<PAGE> 1
________________________________________________________________________________
________________________________________________________________________________
U.S. SECURITIES AND EXCHANGE COMMISSION
WASHINGTON, D.C. 20549
FORM 8-K
CURRENT REPORT
PURSUANT TO SECTION 13 OR 15(D) OF
THE SECURITIES EXCHANGE ACT OF 1934
Date of Report (Date of earliest event reported): OCTOBER 12, 1995
------------------------
THE HALLWOOD GROUP INCORPORATED
- --------------------------------------------------------------------------------
(Exact name of registrant as specified in its charter)
DELAWARE 1-8303 51-0261339
- ----------------------- ------------------ -------------------
(State or other (Commission File Number) (IRS Employer
jurisdiction of Identification No.)
incorporation
3710 RAWLINS, SUITE 1500, DALLAS, TEXAS 75219
- --------------------------------------------------------------------------------
(Address of principal executive offices) (Zip Code)
Registrant's telephone number, including area code: (214) 528-5588
----------------------------
(NOT APPLICABLE)
- --------------------------------------------------------------------------------
(Former name or former address, if changed since last report)
________________________________________________________________________________
________________________________________________________________________________
<PAGE> 2
ITEM 8. CHANGE IN FISCAL YEAR
On October 12, 1995, the Board of Directors of The Hallwood Group
Incorporated (the "Company") approved a change in the Company's fiscal year end
from July 31 to December 31, to be effective beginning December 31, 1995. The
Company will file its Annual Report on Form 10-K for its fiscal year ended July
31, 1995, and a Quarterly Report on Form 10-Q for the quarter ending October
31, 1995. The Company's next periodic report to be filed with the Securities
and Exchange Commission will be a transition report on Form 10-Q to be filed
with respect to the period ending December 31, 1995.
2
<PAGE> 3
SIGNATURES
Pursuant to the requirements of the Securities Exchange Act of 1934,
the registrant has duly caused this report to be signed on its behalf by the
undersigned hereunto duly authorized.
THE HALLWOOD GROUP INCORPORATED
Date: October 26, 1995 By: /s/ Melvin J. Melle
-------------------
Melvin J. Melle
Vice President, Chief Financial
Officer and Secretary
3
<PAGE> 4
INDEX TO EXHIBITS
Exhibit No. Exhibit
----------- -------
20 Press Release of The Hallwood
Group Incorporated
4
<PAGE> 1
EXHIBIT 20
THE HALLWOOD GROUP INCORPORATED
NEWS FOR IMMEDIATE RELEASE
For further information, contact:
Mary Doyle, Vice President
Investor Relations
(800) 225 0135
(214) 528 5588
THE HALLWOOD GROUP ANNOUNCES CHANGE OF FISCAL YEAR END
AND AUTHORIZATION TO BUY STOCK
OF HALLWOOD ENERGY CORPORATION
Dallas, Texas, October 23, 1995--The Hallwood Group Incorporated (NYSE:HWG)
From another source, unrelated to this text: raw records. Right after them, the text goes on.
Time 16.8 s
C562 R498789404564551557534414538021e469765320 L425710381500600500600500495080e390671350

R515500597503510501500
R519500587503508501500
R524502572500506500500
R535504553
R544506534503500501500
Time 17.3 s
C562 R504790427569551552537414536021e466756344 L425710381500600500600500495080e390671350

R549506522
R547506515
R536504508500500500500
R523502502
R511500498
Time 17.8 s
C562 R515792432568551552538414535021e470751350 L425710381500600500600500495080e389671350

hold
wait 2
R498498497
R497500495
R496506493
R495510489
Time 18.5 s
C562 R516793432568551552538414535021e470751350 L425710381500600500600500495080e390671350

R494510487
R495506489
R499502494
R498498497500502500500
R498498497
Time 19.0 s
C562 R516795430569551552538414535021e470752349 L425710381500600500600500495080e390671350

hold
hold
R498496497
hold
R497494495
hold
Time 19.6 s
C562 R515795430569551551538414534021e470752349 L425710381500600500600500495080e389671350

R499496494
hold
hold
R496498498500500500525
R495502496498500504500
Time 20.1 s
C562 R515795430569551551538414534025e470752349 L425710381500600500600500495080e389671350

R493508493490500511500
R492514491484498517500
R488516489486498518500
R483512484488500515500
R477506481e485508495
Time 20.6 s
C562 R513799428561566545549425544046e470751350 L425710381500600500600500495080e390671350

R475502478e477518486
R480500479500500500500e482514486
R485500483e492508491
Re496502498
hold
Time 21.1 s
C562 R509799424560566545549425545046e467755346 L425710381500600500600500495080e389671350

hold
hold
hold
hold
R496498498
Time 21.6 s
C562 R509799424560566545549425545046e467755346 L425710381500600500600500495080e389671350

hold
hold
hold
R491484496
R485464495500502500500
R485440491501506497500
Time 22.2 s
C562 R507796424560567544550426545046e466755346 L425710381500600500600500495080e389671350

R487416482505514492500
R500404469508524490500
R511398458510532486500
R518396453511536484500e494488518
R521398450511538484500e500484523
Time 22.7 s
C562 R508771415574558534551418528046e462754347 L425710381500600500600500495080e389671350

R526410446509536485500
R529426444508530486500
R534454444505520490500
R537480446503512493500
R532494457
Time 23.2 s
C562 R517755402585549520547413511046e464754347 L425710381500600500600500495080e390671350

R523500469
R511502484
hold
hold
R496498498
announced today that its board of directors has approved a change in the
Company's fiscal year end from July 31 to December 31, to be effective
beginning December 31, 1995. Hallwood Group will file its Annual Report on
Form 10-K for its fiscal year ended July 31, 1995, and a Quarterly Report on
Form 10-Q for the quarter ending October 31, 1995. Its next periodic report to
be filed with the Securities and Exchange Commission will be a transition
report on Form 10-Q to be filed with respect to the period ending December 31,
1995.
Hallwood Group also announced that its board of directors has
authorized it to purchase up to an additional 40,000 shares of the common stock
of Hallwood Energy Corporation. The purchases may be made in open market or
private transactions from time to time. Hallwood Group currently owns 596,605
shares of HEC's common stock, constituting 75.3% of the outstanding shares,
assuming the conversion of all of the shares of Series E Preferred Stock of HEC
held by Hallwood Group. The board has authorized the purchases to enable HEC
to be consolidated with Hallwood Group for federal income tax purposes.